My point is that working in libertarianism with communism doesn't really make sense in an ever more crowded planet. We once had the right to own slaves and killed a lot of people over it, rights expire as times change.
times change things
After spending a nasty Saturday at pawn shops a few weeks back, I began to see patterns where customers came in the door straight back to the macabre handgun case in the back. The NRA and local news have convinced us that owning one of these is a viable personal defense strategy. I believe that walking your dogs every night is 10 times more effective in solving our ills than keeping a piece in your car or nightstand. Millions of US citizens live in high crime areas without handguns, and still enjoy a n acceptable level of personal security. Until the days we can instantly scan people for mental illness problems as well as background checks, Handgun ammunition should be taxed beyond the pale.
autoegocrat, feel free to use this post as an excuse.
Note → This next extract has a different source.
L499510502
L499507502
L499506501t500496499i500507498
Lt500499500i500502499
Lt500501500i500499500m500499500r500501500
John, unfortunately I was the one who shrugged my shoulders in this case. I resolve to change that.
matalac, yes the Chris Rock solution, which I've been thinking about. Make ammunition so expensive via taxes that the idiots have to go to places who love their weapons and hate Memphis to buy their bullets.
And the dog walking is also good. In fact, I wonder if there are many/any examples of people getting mugged while walking bigger dogs (there was a man murdered while walking his dog in Raleigh, but I think it was a smaller dog -- could be wrong though).
On a personal protection level, the nice thing about dogs: they're visible so the risk to the attacker is always visible, they usually notice things you don't notice so it's hard to be surprised, attackers don't know what they're capable of, and dogs, if they are protective, don't understand the physics of handguns so are less likely to retreat in the presence of a gun. If I run errands at night, I always take my dogs.